Township in Ohio, US

Jerusalem Township is one of the eleven townships of Lucas County, Ohio, United States. The 2020 census found 2,895 people in the township.

==Geography==
Located in the far eastern part of the county along the shores of Lake Erie, it borders the following townships and city:
- Put-in-Bay Township, Ottawa County - east, across Lake Erie
- Carroll Township, Ottawa County - southeast
- Benton Township, Ottawa County - south
- Allen Township, Ottawa County - southwest
- Oregon - west

No municipalities are located in Jerusalem Township, although the unincorporated communities of Bono, Curtice (a census-designated place), and Yondota lie in the township's southwest, southwest, and south. The census-designated place of Reno Beach, comprising the communities of Lakemont Landing, Reno Beach, Lakeland, and Howard Farms Beach, occupies the Lake Erie shoreline in the eastern part of the township.

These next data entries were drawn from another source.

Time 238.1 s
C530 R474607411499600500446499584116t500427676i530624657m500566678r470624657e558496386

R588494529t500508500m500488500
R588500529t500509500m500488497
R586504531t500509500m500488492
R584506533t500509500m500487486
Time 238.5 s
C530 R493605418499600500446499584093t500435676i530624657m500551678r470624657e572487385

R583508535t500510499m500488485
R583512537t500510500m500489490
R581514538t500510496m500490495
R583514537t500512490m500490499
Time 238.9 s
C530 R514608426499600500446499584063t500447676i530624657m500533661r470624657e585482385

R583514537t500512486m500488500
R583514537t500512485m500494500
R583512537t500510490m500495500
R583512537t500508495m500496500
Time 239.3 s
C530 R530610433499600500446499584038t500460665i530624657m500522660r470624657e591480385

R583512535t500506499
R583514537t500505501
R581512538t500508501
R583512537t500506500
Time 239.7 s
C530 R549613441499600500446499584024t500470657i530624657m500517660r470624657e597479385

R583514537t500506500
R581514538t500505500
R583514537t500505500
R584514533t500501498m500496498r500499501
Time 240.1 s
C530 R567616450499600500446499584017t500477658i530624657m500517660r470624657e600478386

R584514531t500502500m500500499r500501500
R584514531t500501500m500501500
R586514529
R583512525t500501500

West Sister Island, in Lake Erie about 9 miles offshore to the northeast, is also included in the township.

The fake town of Goblu was inserted into the 1978-79 Michigan state map in the township as a joke.

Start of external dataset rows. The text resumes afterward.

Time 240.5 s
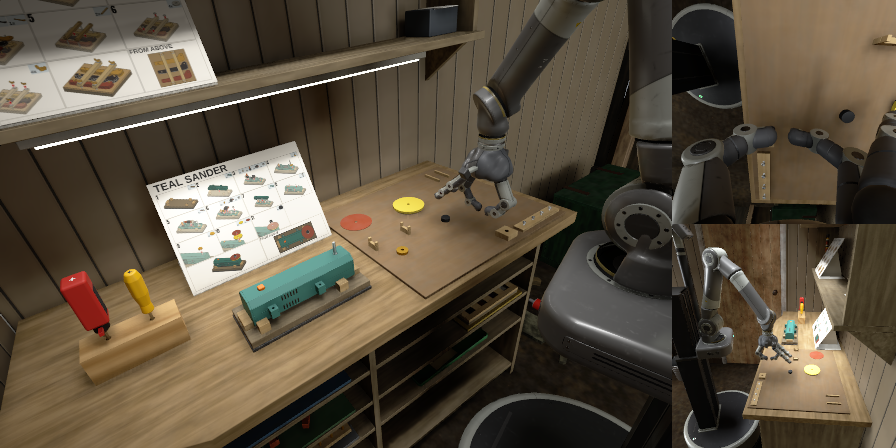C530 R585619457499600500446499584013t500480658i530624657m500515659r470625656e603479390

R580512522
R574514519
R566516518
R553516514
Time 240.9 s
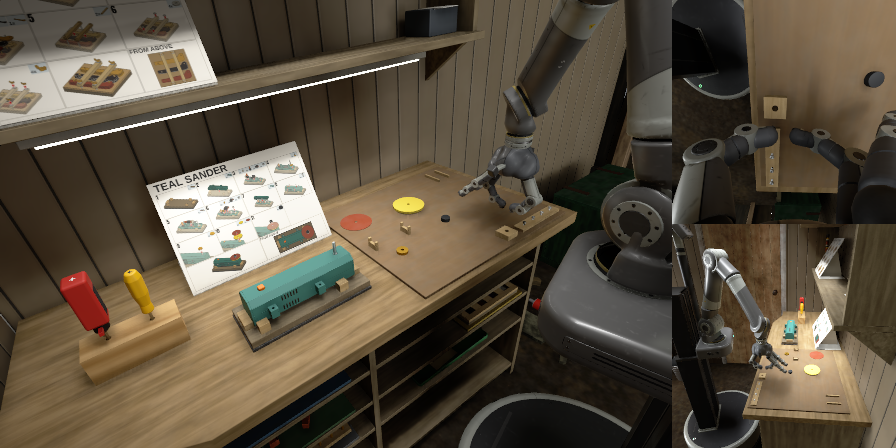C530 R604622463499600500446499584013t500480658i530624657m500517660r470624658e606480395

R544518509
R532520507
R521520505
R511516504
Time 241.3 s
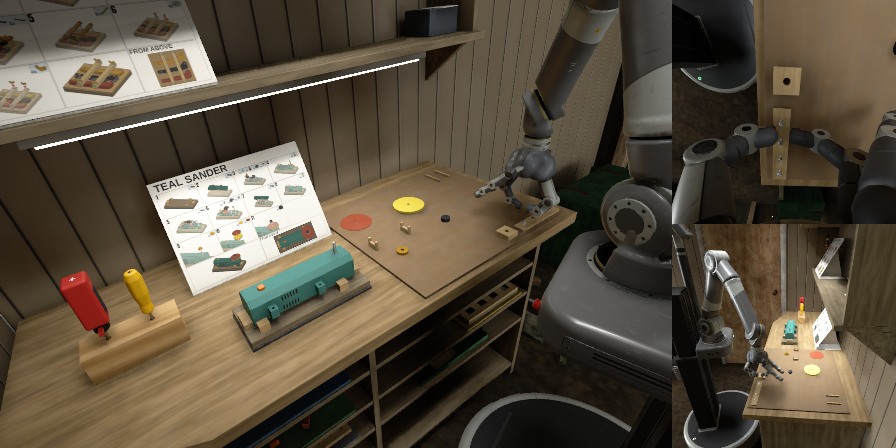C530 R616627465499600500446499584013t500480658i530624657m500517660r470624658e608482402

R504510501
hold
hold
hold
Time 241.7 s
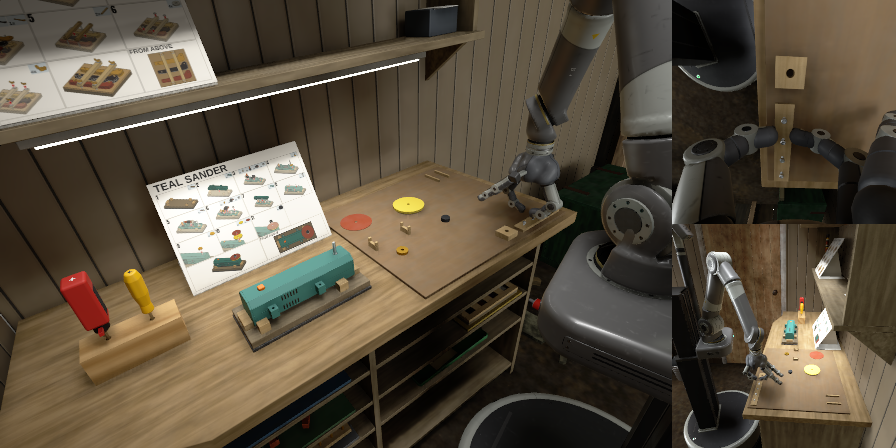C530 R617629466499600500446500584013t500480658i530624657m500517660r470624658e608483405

Jerusalem Township is also the home of Crane Creek State Park, the Cedar Point National Wildlife Refuge, and the Ottawa National Wildlife Refuge.

==Name and history==
It is the only Jerusalem Township statewide.

==Government==
The township is governed by a three-member board of trustees, who are elected in November of odd-numbered years to a four-year term beginning on the following January 1. Two are elected in the year after the presidential election and one is elected in the year before it. There is also an elected township fiscal officer, who serves a four-year term beginning on April 1 of the year after the election, which is held in November of the year before the presidential election. Vacancies in the fiscal officership or on the board of trustees are filled by the remaining trustees.

==Education==

Children living in Jerusalem Township are sent to the Oregon City School District, in Oregon, Ohio. K-4 to Jerusalem Elementary, 5–6 to Eisenhower Intermediate, 7–8 to Fassett Junior High and 9–12 to Clay High School.